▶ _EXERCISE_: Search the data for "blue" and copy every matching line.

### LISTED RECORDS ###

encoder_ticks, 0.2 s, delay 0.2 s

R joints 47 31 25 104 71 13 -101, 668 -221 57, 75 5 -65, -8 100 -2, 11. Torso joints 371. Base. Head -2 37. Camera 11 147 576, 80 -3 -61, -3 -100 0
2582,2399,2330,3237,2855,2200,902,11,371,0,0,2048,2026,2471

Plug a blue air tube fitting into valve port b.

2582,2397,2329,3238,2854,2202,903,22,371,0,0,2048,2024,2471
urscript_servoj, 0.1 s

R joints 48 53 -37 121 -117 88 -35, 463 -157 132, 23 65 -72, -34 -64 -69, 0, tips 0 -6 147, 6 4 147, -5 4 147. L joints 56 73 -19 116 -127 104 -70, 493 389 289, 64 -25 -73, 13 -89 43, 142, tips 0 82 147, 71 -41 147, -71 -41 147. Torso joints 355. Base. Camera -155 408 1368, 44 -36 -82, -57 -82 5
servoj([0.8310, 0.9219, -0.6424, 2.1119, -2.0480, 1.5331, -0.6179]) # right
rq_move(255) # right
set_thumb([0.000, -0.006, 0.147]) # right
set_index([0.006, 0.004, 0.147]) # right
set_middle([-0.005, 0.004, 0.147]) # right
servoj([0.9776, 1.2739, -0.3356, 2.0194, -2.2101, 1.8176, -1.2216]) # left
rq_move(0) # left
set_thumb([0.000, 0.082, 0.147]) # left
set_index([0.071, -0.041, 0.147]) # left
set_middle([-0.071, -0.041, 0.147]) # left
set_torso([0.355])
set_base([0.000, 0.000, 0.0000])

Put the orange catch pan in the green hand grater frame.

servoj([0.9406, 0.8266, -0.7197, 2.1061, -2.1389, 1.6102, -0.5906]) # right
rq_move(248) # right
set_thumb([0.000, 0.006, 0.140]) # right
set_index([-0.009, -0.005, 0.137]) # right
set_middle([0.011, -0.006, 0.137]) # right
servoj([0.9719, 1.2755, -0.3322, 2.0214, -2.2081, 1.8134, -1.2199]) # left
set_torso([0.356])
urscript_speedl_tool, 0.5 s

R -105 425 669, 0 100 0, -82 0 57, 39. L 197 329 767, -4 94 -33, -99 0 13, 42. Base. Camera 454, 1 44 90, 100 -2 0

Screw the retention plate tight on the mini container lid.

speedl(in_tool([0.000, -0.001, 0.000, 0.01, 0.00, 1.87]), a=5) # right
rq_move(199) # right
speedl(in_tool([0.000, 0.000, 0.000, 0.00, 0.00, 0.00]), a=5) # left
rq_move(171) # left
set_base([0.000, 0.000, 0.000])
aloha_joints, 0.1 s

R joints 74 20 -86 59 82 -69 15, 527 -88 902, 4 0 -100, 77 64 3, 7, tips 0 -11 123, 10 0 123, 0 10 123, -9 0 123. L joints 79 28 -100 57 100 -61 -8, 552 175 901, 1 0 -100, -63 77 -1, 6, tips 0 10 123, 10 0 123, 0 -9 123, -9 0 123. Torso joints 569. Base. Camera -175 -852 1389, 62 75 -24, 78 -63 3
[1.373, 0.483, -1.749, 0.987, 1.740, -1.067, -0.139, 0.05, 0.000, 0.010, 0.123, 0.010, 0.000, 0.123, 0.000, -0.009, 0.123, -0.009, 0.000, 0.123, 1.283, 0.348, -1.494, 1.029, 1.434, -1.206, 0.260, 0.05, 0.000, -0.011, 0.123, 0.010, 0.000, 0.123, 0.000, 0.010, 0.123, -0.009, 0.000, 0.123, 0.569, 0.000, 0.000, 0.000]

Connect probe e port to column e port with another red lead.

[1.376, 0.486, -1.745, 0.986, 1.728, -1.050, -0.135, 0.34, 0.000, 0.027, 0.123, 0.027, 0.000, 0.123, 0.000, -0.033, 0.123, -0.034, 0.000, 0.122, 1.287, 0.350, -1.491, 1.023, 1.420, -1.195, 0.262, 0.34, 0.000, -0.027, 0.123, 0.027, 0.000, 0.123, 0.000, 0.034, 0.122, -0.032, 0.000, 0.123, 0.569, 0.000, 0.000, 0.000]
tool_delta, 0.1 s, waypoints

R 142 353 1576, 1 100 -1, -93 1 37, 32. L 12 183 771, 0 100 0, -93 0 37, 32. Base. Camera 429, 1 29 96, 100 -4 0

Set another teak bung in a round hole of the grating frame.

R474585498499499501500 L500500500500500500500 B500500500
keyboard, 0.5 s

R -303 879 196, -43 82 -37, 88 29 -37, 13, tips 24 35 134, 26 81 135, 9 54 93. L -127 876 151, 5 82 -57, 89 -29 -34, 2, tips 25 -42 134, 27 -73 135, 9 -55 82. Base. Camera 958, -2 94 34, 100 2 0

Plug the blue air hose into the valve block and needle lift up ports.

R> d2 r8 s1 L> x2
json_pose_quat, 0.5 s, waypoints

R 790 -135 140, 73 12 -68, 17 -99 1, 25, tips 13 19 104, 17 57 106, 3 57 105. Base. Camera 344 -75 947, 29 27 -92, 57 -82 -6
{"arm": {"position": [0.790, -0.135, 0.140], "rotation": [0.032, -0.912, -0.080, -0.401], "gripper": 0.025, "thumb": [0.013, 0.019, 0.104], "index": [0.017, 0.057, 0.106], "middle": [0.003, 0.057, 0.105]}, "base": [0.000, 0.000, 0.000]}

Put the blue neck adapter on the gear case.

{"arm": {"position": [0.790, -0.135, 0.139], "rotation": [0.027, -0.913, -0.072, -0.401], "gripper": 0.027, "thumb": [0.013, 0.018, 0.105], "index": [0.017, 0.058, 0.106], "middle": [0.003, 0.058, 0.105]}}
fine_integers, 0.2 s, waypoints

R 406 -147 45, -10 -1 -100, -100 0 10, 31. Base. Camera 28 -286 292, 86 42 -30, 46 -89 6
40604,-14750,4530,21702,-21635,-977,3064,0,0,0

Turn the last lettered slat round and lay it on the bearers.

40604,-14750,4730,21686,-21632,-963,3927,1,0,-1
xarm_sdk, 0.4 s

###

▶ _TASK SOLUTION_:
Plug a blue air tube fitting into valve port b.
Plug the blue air hose into the valve block and needle lift up ports.
Put the blue neck adapter on the gear case.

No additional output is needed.